However, according to the Complaint, the email containing this final date was inadvertently sent to Plaintiff’s spam folder. Plaintiff did not discover the error until after July 24, 2015 – thus, he missed the status call. He “sincerely apologized” to the Arbitrator and the Defendant “for not being aware of, and missing,” the call. Id. Nevertheless, as a result of Plaintiff’s failure to attend, DeWitt entered an Order, ECF No. [1-4] (“Order No. 2”), dismissing Plaintiff’s Complaint with prejudice. Id. This Order represents that, in addition to missing the call, Plaintiff was “not prepared to proceed and requested a postponement” of the initial December 3rd call and “failed to file an amended Statement of Claim by the required date or to file one at all.” Id. Moreover, “[a]fter 15 minutes waiting for [Plaintiff] to join the hearing[,] the Association contacted [Plaintiff’s c]ounsel by telephone and was advised that he was not available to participate in the [ ] call.” Id. DeWitt, ultimately, found that Plaintiff “failed to proceed with [his] Claims and therefore [ ] abandoned them.” Accordingly, he granted Defendant’s Motion to Dismiss Plaintiff’s FLSA claim, although he did not state on which basis proffered by Defendant, and dismissed Plaintiff’s breach of contract claim sua sponte. Both claims were dismissed with prejudice.

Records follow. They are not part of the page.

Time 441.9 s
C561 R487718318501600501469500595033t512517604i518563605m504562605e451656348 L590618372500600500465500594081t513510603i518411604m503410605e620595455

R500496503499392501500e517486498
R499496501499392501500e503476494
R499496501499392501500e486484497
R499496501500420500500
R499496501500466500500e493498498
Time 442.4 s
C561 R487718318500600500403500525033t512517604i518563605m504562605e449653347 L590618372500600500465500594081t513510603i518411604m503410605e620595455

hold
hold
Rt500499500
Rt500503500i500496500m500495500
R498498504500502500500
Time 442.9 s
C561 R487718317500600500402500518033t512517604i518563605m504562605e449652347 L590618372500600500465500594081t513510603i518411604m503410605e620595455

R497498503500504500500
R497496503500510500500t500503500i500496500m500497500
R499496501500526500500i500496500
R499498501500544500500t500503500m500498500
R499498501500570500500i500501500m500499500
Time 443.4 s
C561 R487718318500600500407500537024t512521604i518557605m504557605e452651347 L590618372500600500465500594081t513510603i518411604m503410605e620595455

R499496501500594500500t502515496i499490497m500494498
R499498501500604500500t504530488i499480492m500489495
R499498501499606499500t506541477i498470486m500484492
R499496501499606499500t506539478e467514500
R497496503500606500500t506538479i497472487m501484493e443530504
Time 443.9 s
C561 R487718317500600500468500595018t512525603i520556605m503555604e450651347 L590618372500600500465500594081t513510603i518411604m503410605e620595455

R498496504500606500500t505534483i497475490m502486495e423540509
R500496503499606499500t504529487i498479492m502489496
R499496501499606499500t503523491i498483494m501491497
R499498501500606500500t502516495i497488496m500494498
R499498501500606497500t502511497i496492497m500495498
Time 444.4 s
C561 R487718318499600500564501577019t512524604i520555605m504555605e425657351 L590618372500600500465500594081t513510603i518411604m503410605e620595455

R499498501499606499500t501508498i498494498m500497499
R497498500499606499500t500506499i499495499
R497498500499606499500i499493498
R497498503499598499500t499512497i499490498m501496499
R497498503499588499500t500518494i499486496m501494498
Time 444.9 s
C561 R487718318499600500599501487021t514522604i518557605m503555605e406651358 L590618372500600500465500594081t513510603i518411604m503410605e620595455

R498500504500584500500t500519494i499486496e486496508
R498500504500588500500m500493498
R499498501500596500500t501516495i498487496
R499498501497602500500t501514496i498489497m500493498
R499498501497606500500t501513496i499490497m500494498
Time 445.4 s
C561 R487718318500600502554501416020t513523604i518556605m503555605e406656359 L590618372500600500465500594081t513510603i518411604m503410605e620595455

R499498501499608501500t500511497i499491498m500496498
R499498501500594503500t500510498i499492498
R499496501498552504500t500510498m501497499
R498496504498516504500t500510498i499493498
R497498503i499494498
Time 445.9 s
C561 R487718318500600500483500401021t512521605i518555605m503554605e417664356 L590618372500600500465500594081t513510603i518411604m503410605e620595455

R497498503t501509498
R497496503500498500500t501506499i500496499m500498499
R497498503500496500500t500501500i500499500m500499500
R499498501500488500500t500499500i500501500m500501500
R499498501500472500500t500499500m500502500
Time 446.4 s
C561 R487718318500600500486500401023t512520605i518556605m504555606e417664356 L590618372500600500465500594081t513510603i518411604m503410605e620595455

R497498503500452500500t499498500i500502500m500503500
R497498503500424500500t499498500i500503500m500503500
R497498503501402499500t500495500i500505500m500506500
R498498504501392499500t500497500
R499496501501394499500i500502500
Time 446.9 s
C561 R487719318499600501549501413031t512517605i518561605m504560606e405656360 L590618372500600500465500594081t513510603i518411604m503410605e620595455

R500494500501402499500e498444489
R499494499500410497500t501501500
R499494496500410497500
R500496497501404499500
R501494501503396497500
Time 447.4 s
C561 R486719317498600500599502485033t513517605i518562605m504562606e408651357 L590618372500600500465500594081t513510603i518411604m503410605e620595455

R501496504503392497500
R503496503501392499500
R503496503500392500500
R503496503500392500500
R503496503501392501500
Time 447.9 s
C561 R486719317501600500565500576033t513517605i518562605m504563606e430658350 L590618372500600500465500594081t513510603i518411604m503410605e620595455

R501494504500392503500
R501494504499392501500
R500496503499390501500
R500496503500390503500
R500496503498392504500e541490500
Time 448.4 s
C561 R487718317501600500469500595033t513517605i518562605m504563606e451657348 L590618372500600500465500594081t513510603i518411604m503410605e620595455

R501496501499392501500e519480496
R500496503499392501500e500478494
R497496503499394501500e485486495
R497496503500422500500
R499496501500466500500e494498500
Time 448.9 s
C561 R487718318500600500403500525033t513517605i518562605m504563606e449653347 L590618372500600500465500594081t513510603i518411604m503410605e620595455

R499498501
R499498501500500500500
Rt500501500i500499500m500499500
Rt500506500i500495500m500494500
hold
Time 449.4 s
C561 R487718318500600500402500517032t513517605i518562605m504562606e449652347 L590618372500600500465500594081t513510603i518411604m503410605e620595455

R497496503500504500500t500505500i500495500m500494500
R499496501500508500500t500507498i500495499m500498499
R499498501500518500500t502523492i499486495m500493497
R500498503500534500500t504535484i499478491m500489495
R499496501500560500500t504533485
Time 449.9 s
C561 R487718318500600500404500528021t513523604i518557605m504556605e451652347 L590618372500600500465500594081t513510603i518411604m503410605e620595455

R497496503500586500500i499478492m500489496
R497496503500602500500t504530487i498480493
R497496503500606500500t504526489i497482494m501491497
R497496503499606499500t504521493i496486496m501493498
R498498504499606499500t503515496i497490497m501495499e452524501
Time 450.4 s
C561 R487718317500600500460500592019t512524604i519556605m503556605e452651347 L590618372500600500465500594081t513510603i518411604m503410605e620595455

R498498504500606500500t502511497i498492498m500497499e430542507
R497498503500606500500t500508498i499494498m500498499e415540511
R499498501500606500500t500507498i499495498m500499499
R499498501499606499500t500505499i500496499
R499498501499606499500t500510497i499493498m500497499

Believing that this dismissal with prejudice was unjust and premised on faulty reasoning, Plaintiff filed a Motion for Reconsideration, ECF No. [1-7] (“Motion for Reconsideration”), which the Arbitrator denied in subsequent Order, ECF No. [1-8] (“Order No. 3”). In his Motion for Reconsideration, Plaintiff challenged the veracity of a number of DeWitt’s findings. First, Plaintiff alleged that he was in fact prepared for and participated in the December 3rd call. Any representation to the contrary, he contended, was belied by DeWitt’s statements in Order No. 2 confirming his attendance. Order No. 2 (“A Status Hearing was held by telephone on December 3, 2014, at 2:00 p.m. (EST) before Arbitrator DeWitt. Appearing at the hearing was Brian J. Militzok, Esq. on behalf of the [Plaintiff]…and Elias Hilal Esq. on behalf the [Defendant]… and Bryan Corbet, Case Manager, on behalf of the Association.”). Second, he disputed the finding that he failed to file an amended Statement of Claim, explaining that he had filed the requested document. Third, Plaintiff maintained that DeWitt’s claim that he failed to cooperate in efforts to reschedule the second hearing were patently untrue – “The record clearly indicates otherwise as [Plaintiff] always provided a prompt response to scheduling and was the only party seeking to push this arbitration forward.” Compl. at 7. Last, Plaintiff argued that dismissal was improper because it was based upon Defendant’s Motion to Dismiss, which argues, inter alia, a statute of limitations defense that fails to resolve the entirety of Plaintiff’s FLSA claim when properly applied – and is also an inherently factual inquiry. The Court notes, however, that regardless of the applicability of the Motion to Dismiss, DeWitt specifically dismissed both of Plaintiff’s claims with prejudice. Order No. 2.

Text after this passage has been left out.